У соседней лавочки стояла пара средних лет, одетая, как все аборигены, вычурно и пёстро. У мужчины была причёска-хвост, в ушах блестели серьги, а обут он был в высокие сапоги-ботфорты. Женщина была одета примерно так же, но в отличие от мужчины блистала бритой головой, как у путешественников, только без свастики. Дама закурила тонкую сигарету, подозрительно держа её между большим и указательным пальцем, и в воздухе завитал сладковатый запах какого-то лёгкого легализованного наркотика.
— Социализм стирает грань между городом и деревней, а капитализм — между мужчиной и женщиной, — шёпотом изрёк Виктор, глядя на соседей.
— Не так. Социализм делает женщину мужественной, а капитализм — мужчину женственным, — выдал свой вариант ассистент.
Холодов вспомнил Железную Берту и было согласился, но, посмотрев на лысину соседки, сам себя опроверг. Пара, неодобрительно посматривая на двух хихикающих нацистов, продолжала неторопливо переговариваться, видимо, обсуждая выставочные работы:
— С точки зрения экзистенции, — глаголил мужчина, — в романе видна определённая трансцендентальность. Гиперболизм, конечно, но вполне эклектично, хотя и дисгармонирует с общим концептом постмодернизма. Фекальная тема нынче в тренде.
— Я бы не вынесла книгу на паблисити, — отвечала лысая дама, со всхлипом затянувшись, от чего её зрачки расширились. — Там явная декогерентность и стилизация под минимализм.
В руках хвостатый мужчина держал книгу с блестящей пёстрой обложкой с непонятным рисунком и большим заголовком, видным даже отсюда: «Танго с унитазным бачком» автора Джереми Шита.
Другую свободную лавочку тоже заняла пара: молодые улыбчивые юноша и девушка в строгих деловых костюмах, видимо, закончившие свою офисную работу в соседнем небоскрёбе деловом центре.
— Нельзя применять стандарт тиджиай в трейд-маркетинге, — сердился юный клерк. — Ладно, при ребрендинге, но в ретейл-дизайне — это драйвел, рэмбэл. Европейцы над нами смеяться будут! Я не аккаунт-менеджер, чтобы пресейлом заниматься, а коучер, практически тьютор!
Молодая девица гладила юношу по руке и успокаивала:
— Не ангризируй! Главное, ебитда выросла.

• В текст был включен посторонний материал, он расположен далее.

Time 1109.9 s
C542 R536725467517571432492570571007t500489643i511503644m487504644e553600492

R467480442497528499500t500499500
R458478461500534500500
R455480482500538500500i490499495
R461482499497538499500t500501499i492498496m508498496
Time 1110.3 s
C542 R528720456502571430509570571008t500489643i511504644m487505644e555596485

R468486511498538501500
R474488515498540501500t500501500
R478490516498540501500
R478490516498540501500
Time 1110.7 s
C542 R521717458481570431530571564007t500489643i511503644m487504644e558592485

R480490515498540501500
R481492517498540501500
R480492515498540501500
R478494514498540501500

Виктора передёрнуло от почти неприличного слова. Но вскоре он дёрнулся вторично, увидев, как юноша, неожиданно вынув из-за пазухи бутылку водки, в два глотка ополовинил содержимое.

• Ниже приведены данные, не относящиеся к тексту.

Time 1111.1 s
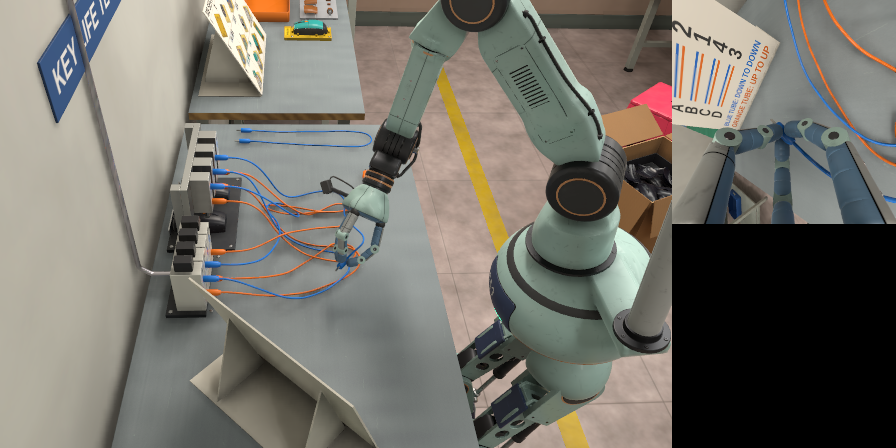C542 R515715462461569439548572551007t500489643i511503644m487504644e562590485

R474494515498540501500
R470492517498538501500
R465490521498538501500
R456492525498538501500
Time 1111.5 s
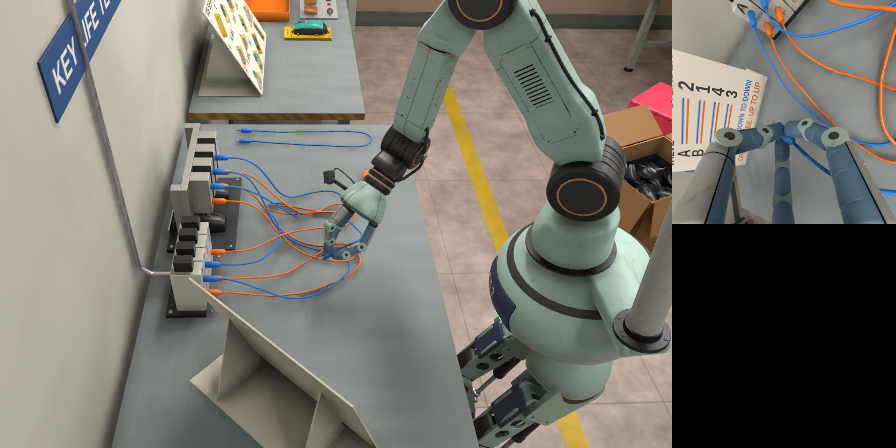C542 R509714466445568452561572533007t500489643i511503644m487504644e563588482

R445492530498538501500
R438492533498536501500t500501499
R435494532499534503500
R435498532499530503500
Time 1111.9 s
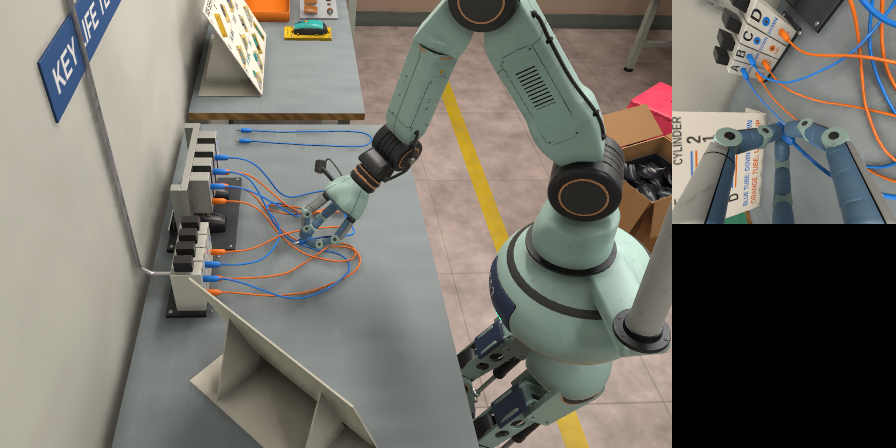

— Ах ты, алкаш подзаборный! — завопила голосом базарной торговки девица и, вырвав у него бутыль, вылила в себя оставшееся.
— Ты что творишь, ведьма офисная?! — Юноша подскочил к девице и размахнулся, но она вцепилась ему в волосы, и через секунду пара юных клерков каталась по земле, вырывая траву на газоне.
Юшечкин расхохотался, глядя на эту странную сцену:
— Даже в финитуме бывают лёгкие диссонансы, — прокомментировал он и на немой вопрос Виктора добавил: — Просто либералы между собой не могут договориться. Одни считают, что русских можно сделать свободными как европейцы, а другие говорят, что русские способны только на пьянство. Вот местных и корёжит.